A government-sponsored survey of the use of computerized patient records by doctors points to two seemingly contradictory conclusions, and a health care system at odds with itself.
The report, published online found that doctors who use electronic health records say overwhelmingly that such records have helped improve the quality and timeliness of care. Yet fewer than one in five of the nation's doctors has started using such records.
Bringing patient records into the computer age, experts say, is crucial to improving care, reducing errors and containing costs in the American health care system. The slow adoption of the technology is mainly economic. Most doctors in private practice, especially those in small practices, lack the financial incentive to invest in computerized records.
The national survey found that electronic records were used in less than 9 percent of small offices with one to three doctors, where nearly half of the country's doctors practice medicine.
The initial cost of upgrading the office's personal computers, buying new software and obtaining technical support to make the shift would be $15,000 to $20,000 a doctor. Then, during the time-consuming conversion from paper to computer records, practices would be able to see far fewer patients, perhaps doubling the cost.
Private and government insurers and hospitals can save money as a result of less paper handling, lower administration expenses and fewer unnecessary lab tests when they are connected to electronic health records in doctors' offices. Still, it is mainly doctors who bear the burden making the initial investment.
We have a broken market for electronic health record adoption because the people who gain financially are not the people who pay. To fix the market government must play a role in providing incentives or subsidies to speed the use of computerized patient records in the United States, whose adoption rate trails most developed nations.
The government took a step in that direction recently, announcing a $150 million Medicare project that will offer doctors incentives to move from paper to electronic patient records. The program is intended to help up to 1,200 small practices in 12 cities and states make the conversion.
Individual doctors will be offered up to $58,000 over the five-year span of the project, which is intended to test the impact of incentives on the spread of electronic health records. Further programs across the country are planned.
The report published in the journal also found that electronic health records were used by 51 percent of larger practices, with 50 or more doctors.

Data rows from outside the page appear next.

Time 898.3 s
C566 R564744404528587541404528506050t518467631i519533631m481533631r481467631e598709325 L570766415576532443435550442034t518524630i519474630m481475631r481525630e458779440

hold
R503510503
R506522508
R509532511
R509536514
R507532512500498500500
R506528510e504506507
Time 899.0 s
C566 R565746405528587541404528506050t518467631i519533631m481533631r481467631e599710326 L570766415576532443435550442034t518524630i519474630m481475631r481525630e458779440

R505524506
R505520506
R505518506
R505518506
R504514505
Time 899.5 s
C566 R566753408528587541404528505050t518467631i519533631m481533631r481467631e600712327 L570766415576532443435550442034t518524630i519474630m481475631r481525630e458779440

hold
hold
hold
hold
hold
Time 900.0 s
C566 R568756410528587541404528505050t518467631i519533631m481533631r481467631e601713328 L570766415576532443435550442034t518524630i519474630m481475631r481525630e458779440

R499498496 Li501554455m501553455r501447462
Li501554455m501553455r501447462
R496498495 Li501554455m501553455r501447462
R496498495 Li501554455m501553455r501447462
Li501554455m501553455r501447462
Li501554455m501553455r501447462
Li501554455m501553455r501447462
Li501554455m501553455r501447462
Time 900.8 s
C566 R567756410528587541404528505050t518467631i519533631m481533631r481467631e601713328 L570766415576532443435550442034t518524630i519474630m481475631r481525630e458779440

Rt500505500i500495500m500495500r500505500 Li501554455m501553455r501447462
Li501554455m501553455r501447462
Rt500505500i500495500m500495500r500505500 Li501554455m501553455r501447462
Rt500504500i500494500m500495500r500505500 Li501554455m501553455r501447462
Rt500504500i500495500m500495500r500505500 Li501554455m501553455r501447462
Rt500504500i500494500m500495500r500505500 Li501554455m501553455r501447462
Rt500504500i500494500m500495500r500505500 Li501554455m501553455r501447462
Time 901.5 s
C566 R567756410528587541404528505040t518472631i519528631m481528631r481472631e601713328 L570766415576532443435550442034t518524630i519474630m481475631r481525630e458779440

Indeed, electronic health records are pervasive in the largest integrated medical groups like Kaiser Permanente, the Mayo Clinic, the Cleveland Clinic, University of Pittsburgh Medical Center and others. These integrated groups not only have deep pockets. By combining doctors, clinics, hospitals and often some insurance they can also capture the financial savings from electronic health records.
The findings of the study broadly echo previous research on the adoption of electronic health records. Large medical groups have long been the early adopters, and small practices have struggled.
But the new study is based on a large sampling - more than 2,600 doctors across the country - and a detailed survey, making it more definitive than past research, experts say. The results, they say, also show a strong endorsement of electronic health records by doctors who have them, especially for what the report termed "fully functional" records, which include reminders of care guidelines, based on a patient's age, gender or medical history.
For example, 82 percent of those using such electronic records said they improved the quality of clinical decisions, 86 percent said they helped in avoiding medication errors and 85 percent said they improved the delivery of preventative care.